Cela fait déjà dix jours que les habitants de Boké, dans le nord-ouest de la Guinée Conakry, protestent contre l’absence Electricité et d’eau. Des violences qui ont déjà fait deux morts et des dizaines de blessés. Des centaines de manifestants, en majorité des jeunes, ont incendié ce jeudi 21 septembre, des bâtiments publics dans la ville de Kolaboui près de Boké.
Les manifestants s’en sont pris aux symboles de l’Etat et aux symboles de l’activité minière. Des édifices publics comme la sous-préfecture, la mairie, ou encore le poste de gendarmerie ont été incendiés. Des attaques ont été menées contre des infrastructures militaires et des centres de santé. Dans un communiqué, le gouvernement s’est d’ailleurs dit « consterné » par ces « attaques d’une rare violence » qui constituent des « atteintes graves à la sécurité des personnes et des biens ».
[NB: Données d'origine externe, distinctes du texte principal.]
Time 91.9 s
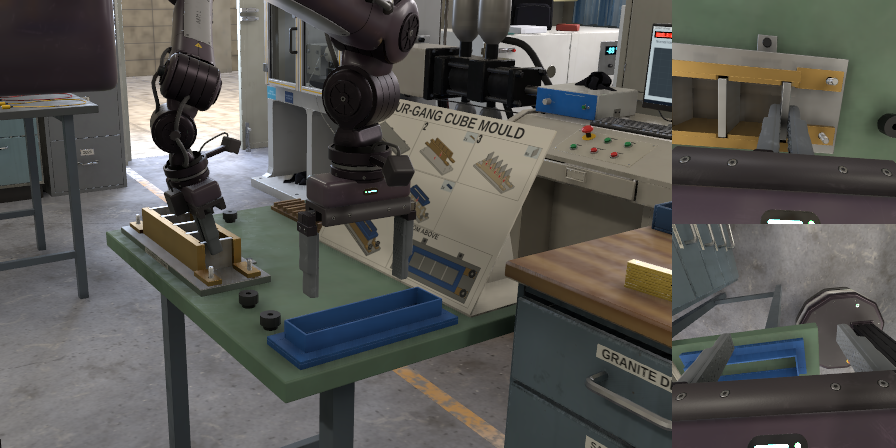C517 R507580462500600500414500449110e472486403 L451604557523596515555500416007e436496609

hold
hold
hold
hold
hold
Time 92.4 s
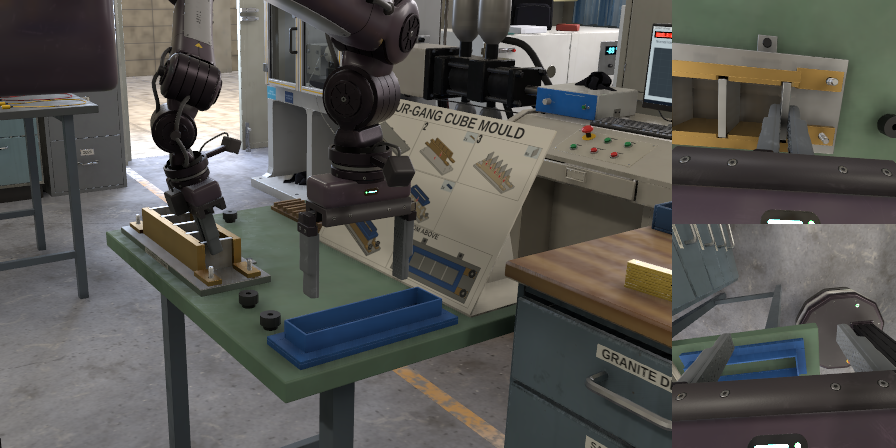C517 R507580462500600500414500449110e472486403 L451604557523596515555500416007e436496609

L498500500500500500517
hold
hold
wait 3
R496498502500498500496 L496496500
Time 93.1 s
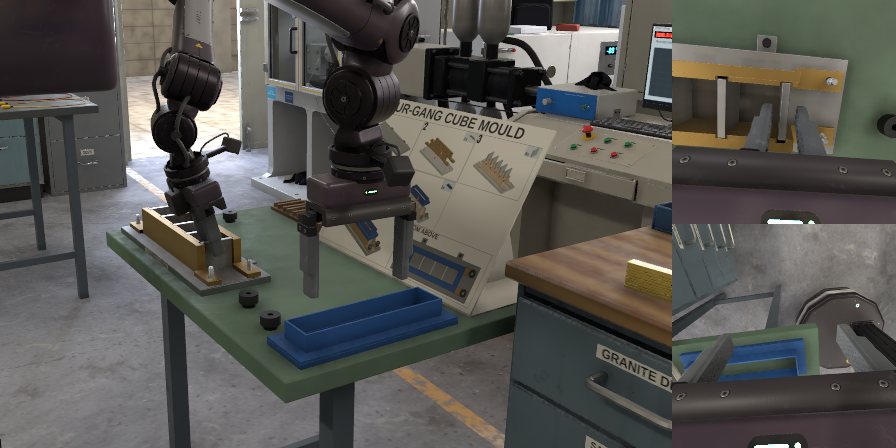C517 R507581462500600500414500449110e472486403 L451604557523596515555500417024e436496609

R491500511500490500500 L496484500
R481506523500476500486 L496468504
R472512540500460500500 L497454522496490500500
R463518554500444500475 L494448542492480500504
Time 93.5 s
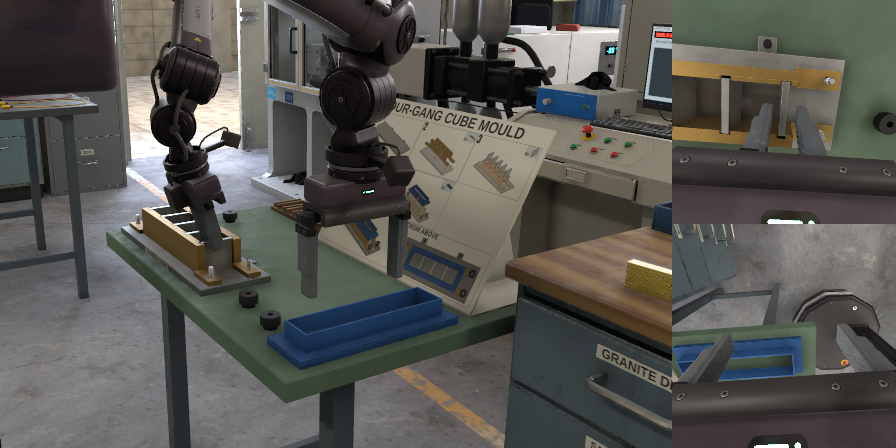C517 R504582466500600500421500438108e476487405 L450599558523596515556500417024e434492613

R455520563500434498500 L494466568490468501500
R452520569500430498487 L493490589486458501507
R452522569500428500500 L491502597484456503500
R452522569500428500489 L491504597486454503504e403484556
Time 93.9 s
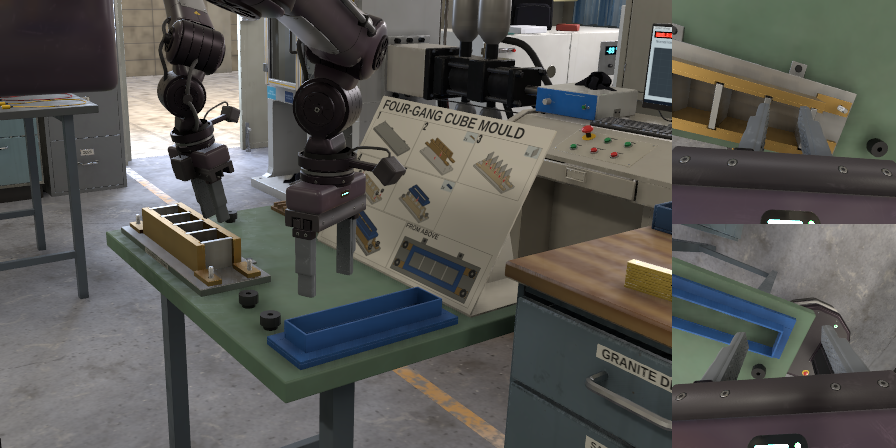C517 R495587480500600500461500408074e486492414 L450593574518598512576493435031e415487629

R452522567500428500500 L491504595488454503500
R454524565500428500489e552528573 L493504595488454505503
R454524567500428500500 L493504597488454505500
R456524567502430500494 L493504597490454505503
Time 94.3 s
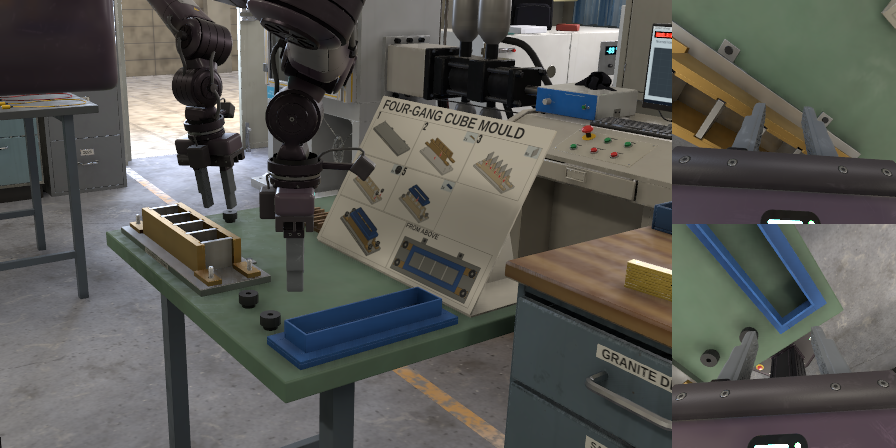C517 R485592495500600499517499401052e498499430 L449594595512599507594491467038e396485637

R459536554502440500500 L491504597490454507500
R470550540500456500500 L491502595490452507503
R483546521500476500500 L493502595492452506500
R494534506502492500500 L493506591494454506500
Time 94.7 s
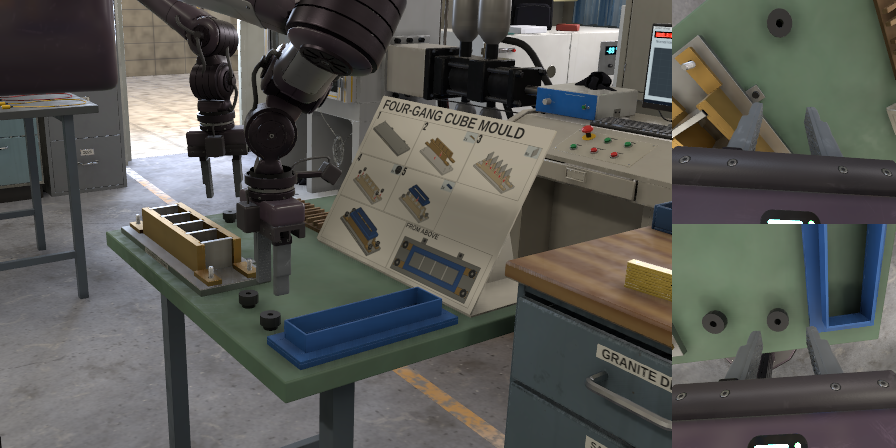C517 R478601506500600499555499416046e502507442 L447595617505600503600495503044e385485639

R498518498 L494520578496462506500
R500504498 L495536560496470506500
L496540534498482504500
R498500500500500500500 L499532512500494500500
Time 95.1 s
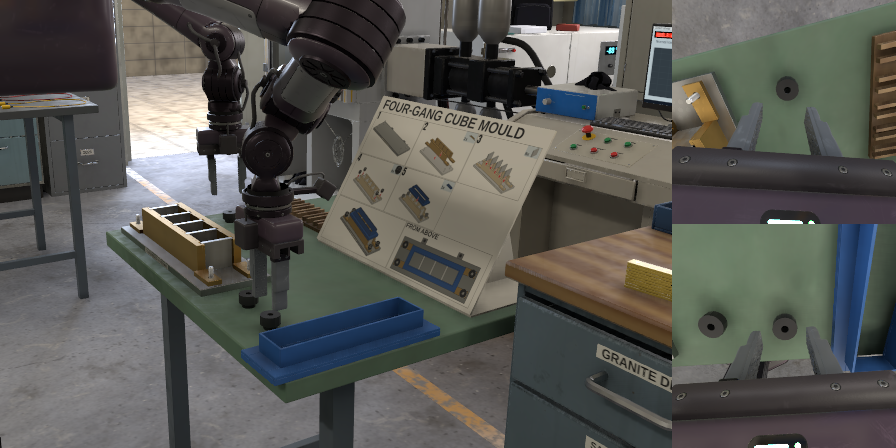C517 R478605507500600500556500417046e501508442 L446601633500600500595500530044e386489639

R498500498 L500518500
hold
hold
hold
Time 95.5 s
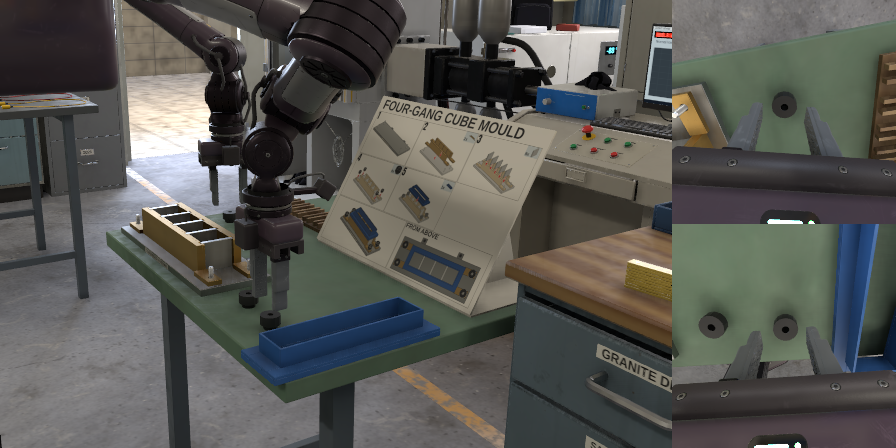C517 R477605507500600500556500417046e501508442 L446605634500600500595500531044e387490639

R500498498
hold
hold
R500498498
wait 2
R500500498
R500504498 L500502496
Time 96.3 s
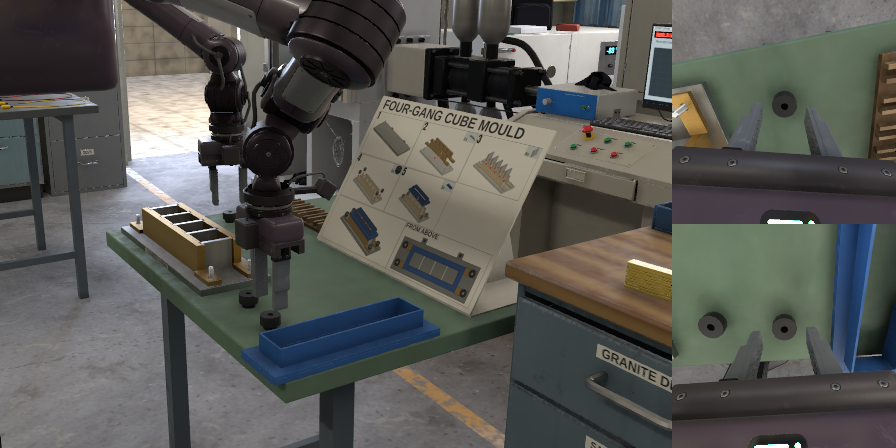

Les manifestants s’en sont également pris à des infrastructures économiques, de transport notamment. Selon des témoignages recueillis par l’Agence France Presse, ils ont tenté de déboulonner les rails des trains transportant la bauxite exploitée dans la région par plusieurs sociétés minières. « Depuis 07H du matin, Kolaboui est en ébullition, a raconté Alphadio Barry, un chauffeur dont le camion est bloqué sur place depuis deux jours. Les jeunes armés de gourdins et de bâtons, certains de bidons d’essence, pillent, brûlent et même cassent tout sur leur passage. »
Si la contestation s’est étendue à Kolaboui, c’est parce que cette ville est un carrefour, un nœud routier et ferroviaire. C’est aussi là que se trouve le Centre industriel de la Compagnie des bauxites de Guinée. Les manifestants demandent le rétablissement de l’accès à l’électricité et à l’eau, des services de base qui leur manquent alors que les sociétés minières qui exploitent la zone, l’une des plus importantes réserves de bauxites au monde, ne connaissent pas les coupures de courant.
En l’espace de dix jours, les manifestations ont déjà fait au moins deux morts et des dizaines de blessés. Des violences dont l’origine remonte à une panne survenue début septembre, qui a coupé l’accès à l’électricité dans la ville. Les manifestants réclament également un raccordement à l’eau et des emplois plus nombreux.
Source : Jeune Afrique et Rfi Afrique.